Alan JALIL — Directeur technique Structures Arcadis & Enseignant et animateur de formation continue — alan.jalil@estp.fr

E1 — Stratégie d'intervention

Aide à la décision : à partir du taux d'exploitation global η (déficit issu des évaluations B/C), de la faisabilité du renforcement et de la valeur patrimoniale, on oriente vers l'une des quatre stratégies — surveiller, réparer, renforcer ou démolir/reconstruire.
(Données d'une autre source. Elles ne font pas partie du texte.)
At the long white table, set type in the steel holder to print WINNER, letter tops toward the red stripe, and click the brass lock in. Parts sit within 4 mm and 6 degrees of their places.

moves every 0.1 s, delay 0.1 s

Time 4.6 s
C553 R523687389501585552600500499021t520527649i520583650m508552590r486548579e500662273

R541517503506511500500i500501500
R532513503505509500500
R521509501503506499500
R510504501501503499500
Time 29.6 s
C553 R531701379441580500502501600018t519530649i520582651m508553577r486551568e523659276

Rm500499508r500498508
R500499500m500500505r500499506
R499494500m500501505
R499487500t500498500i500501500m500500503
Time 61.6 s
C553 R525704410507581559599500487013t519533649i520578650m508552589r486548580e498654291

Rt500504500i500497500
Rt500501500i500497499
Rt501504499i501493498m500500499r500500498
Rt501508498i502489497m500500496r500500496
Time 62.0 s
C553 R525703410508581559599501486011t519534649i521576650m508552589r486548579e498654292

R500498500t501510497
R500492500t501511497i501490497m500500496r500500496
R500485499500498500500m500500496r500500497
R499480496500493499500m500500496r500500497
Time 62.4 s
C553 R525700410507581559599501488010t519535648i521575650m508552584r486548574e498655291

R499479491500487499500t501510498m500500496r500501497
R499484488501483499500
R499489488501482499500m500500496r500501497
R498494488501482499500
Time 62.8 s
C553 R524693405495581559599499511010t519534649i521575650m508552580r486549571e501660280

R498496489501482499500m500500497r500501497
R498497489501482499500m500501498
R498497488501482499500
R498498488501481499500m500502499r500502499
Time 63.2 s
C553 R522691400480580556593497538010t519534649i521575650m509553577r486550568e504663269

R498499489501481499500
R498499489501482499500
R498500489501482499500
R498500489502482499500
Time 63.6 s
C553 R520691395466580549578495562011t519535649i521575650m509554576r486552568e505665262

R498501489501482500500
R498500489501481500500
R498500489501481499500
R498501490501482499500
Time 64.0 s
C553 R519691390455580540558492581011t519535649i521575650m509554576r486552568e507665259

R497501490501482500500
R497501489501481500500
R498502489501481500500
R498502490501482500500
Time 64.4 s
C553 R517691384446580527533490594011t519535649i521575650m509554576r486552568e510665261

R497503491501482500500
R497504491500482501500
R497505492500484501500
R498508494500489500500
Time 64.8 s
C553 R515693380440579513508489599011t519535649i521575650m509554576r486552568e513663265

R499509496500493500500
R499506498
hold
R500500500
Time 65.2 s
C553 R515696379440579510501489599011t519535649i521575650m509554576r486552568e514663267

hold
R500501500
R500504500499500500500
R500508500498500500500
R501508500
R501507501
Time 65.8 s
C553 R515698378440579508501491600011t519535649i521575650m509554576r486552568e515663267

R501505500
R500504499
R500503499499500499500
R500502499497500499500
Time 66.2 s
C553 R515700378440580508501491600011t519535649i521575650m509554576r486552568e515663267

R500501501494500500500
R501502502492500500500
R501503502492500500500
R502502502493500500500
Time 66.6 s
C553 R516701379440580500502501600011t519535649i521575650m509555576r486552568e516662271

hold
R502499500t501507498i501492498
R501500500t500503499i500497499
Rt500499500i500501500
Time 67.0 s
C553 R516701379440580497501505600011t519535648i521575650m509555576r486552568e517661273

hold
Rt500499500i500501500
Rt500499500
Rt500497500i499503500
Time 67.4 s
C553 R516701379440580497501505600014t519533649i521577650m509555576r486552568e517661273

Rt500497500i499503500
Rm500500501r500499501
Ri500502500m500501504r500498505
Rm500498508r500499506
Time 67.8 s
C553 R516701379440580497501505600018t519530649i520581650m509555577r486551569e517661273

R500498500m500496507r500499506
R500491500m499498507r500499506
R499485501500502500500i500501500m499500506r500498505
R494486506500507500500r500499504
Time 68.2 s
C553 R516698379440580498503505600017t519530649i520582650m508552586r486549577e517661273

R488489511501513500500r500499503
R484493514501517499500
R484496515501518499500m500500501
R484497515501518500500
Synthèse qualitative, à confronter au coût, à l'usage et au contexte.

[A] Matrice de décision — stratégie recommandée
Renseignez le diagnostic.

Logique — quatre stratégies

η ≤ 0,90 → Surveiller (entretien) · 0,90 < η ≤ 1,00 → Réparer (ponctuel)
1,00 < η et renforcement faisable → Renforcer (D1 / D2 / D3)
η élevé + renforcement difficile + valeur limitée → Démolir / reconstruire
Forte valeur patrimoniale → biais vers le renforcement (même lourd)

Au-delà des chiffres : la décision intègre le coût relatif renforcement / reconstruction, la possibilité de libérer le site (un site occupé renchérit et complique le renforcement), les contraintes patrimoniales/réglementaires et le niveau de performance visé. Cet outil structure le raisonnement ; la décision finale relève du jugement d'ingénieur et de la maîtrise d'ouvrage.

Chaînage : le η provient des évaluations (B1 gravitaire, B2/B3/B4 sismique, C1 maçonnerie) ; les solutions de renforcement sont quantifiées en D1 (chemisage/FRP), D2 (contreventement) et D3 (sous-œuvre).